Some, perhaps many, detainees are guilty of various crimes. Low-level criminal acts, facilitation of violence, and even actual attacks. But a total lack of evidence, or relying on the word of one questionable individual for incarceration, is the rule rather than the exception. Detention without trial, one after another after another. Press reports put the total number of U.S.-held detainees in Iraq at more than twenty-four thousand, with tens of thousands more being held in Iraqi facilities.* Staying that particular course is a recipe for total disaster.

That day I saw an entire family of brothers sent away--seven in all, I think. One of them was almost certainly retarded, identified by all his other brothers as handicapped, but his interrogator felt otherwise. Off to Abu G he went.

A civilized country and a civilized people cannot presume guilt. Guilt without evidence is anathema to a functioning civil society, and rule of law is vital to win a war that is more about minds than weapons or troops. Pragmatically, a system that incarcerates scores of innocents is a broken one, destined to be fought by those it victimizes. "When you came to our country, we hoped law would return. We still have that hope." I won't soon forget those words.

My boss and I drove back to work. I slowly walked up the steps, dragged myself to my desk, chugged a Red Bull and popped a Provigil, and logged on to my computer. Most of the morning was gone, so I had a lot to catch up on.

Manipulation and politicization of intel drives out 9/11 generation

From the beginning of my employment, and for most of my life, I had believed in the system, the government, and the goodness of civil servants, especially those paid to keep us safe. Most of all, I believed that it was better to be a part of the system, even if it was an uphill climb against all the ills of the bureaucracy, than to criticize it from the outside. I generally believe in solving problems quietly and efficiently, and the idea of taking a public stand on principle did not appeal to me. But I also knew that I might have an opportunity, however small, to affect some of the worst elements of the office simply by leaving it. It was no longer a question of whether I wanted to stay, but rather whether I would have the courage to depart.

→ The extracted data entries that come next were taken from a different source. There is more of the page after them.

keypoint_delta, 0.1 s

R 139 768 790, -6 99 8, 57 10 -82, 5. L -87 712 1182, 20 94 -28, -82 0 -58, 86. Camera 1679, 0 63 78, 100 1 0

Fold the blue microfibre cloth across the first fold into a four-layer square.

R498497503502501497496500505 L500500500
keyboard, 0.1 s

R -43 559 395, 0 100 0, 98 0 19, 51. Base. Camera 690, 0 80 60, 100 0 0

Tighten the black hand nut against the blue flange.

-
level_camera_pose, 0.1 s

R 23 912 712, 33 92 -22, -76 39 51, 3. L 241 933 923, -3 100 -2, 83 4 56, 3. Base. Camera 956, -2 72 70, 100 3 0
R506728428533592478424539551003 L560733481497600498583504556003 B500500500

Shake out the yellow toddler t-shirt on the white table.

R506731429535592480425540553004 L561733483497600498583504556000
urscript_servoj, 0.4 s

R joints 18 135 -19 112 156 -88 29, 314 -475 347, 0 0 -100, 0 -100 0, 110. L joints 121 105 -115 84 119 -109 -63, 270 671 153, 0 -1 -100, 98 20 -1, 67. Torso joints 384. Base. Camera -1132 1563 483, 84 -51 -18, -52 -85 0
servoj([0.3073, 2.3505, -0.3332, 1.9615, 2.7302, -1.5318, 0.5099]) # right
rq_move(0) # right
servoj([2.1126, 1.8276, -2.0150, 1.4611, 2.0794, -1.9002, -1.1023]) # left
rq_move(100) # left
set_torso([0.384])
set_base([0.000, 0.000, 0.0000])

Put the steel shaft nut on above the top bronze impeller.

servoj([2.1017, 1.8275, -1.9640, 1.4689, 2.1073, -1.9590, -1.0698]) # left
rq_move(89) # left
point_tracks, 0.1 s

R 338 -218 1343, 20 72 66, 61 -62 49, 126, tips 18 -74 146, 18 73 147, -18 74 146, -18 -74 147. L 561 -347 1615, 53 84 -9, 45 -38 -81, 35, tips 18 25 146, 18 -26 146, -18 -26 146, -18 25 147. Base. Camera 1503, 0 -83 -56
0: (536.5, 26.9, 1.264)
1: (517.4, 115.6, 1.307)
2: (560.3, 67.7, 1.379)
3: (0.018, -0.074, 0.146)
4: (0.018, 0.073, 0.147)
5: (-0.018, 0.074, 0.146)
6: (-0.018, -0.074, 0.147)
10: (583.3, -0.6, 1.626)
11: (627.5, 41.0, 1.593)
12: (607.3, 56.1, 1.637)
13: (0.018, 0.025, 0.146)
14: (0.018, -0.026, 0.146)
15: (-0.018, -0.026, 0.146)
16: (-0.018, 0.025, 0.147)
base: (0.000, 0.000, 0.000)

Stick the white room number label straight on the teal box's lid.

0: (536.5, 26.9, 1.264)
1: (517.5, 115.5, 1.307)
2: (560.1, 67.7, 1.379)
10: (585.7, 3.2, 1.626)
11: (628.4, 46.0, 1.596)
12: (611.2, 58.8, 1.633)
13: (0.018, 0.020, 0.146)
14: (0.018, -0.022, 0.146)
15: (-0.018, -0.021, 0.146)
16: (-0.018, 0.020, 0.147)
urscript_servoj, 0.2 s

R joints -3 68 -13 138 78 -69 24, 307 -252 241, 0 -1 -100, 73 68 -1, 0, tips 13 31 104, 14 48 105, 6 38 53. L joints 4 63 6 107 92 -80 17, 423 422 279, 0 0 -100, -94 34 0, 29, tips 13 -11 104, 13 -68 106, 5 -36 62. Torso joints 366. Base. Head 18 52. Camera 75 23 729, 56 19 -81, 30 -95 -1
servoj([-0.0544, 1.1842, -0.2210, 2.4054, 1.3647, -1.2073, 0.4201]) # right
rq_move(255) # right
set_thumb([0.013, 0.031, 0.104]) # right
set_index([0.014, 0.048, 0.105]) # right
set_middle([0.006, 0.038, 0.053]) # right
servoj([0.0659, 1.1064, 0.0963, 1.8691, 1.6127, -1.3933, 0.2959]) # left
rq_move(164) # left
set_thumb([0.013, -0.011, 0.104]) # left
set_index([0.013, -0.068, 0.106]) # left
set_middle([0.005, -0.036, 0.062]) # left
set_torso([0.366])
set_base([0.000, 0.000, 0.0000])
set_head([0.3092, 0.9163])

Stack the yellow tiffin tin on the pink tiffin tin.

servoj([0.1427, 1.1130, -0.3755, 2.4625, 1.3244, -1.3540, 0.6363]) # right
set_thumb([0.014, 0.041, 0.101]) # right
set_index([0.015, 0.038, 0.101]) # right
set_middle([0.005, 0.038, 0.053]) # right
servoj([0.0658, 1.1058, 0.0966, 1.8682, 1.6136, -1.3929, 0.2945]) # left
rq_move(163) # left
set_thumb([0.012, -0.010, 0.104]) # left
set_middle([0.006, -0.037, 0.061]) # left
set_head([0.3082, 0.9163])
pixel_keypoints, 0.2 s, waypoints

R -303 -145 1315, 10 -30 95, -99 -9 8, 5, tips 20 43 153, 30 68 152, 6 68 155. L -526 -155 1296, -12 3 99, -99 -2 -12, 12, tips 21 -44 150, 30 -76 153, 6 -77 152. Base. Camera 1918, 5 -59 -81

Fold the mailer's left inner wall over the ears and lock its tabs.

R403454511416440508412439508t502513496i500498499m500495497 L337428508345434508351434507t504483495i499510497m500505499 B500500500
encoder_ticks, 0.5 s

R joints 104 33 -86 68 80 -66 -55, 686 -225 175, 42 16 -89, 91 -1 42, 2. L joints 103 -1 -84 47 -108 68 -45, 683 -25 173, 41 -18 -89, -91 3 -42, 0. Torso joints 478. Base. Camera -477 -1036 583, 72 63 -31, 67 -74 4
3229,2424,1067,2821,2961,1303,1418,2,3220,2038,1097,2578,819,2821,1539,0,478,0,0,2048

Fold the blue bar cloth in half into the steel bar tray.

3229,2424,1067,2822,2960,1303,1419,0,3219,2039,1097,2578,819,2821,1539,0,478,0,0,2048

They say the definition of insanity is doing the same thing over and over and expecting the results to be different, and that's basically what I was doing: trying to do a good job, hoping that my work would not be manipulated or ignored, in the face of overwhelming evidence that the intelligence effort--and the war in general--was grossly mismanaged and politicized. With that realization, I wondered if I could, perversely, do more good by leaving than by staying. If I left the office and, more important, told leadership whyI was leaving, maybe it would be a wake-up call. Most of the people who left didn't want to make waves, so they cited all kinds of reasons for their departure other than the real one: that they hated the office and did not want to stay. If I was willing to be honest about why I and many others wanted to get out, maybe the office leadership would actually take useful steps to rectify the problems.

As I was trying to decide whether to leave, and what to do next if I did, I was still writing about the issues that I thought were most important in Iraq. I felt somewhat freed from the constraints of trying to benefit my long-term career prospects, so I was increasingly taking on more controversial issues. I tried to write about civil war indicators, but the paper was killed. Apparently that was not a priority. Then I wrote a comprehensive assessment of increased Shia dissatisfaction with the United States; after weeks of work that, too, was shelved, and I was told that the ruling Shia would "come around." Again there was no analytical disagreement or discussion, just orders from above to stop writing on those topics. Good thing civil war and conflict with Shia leadership never became problems.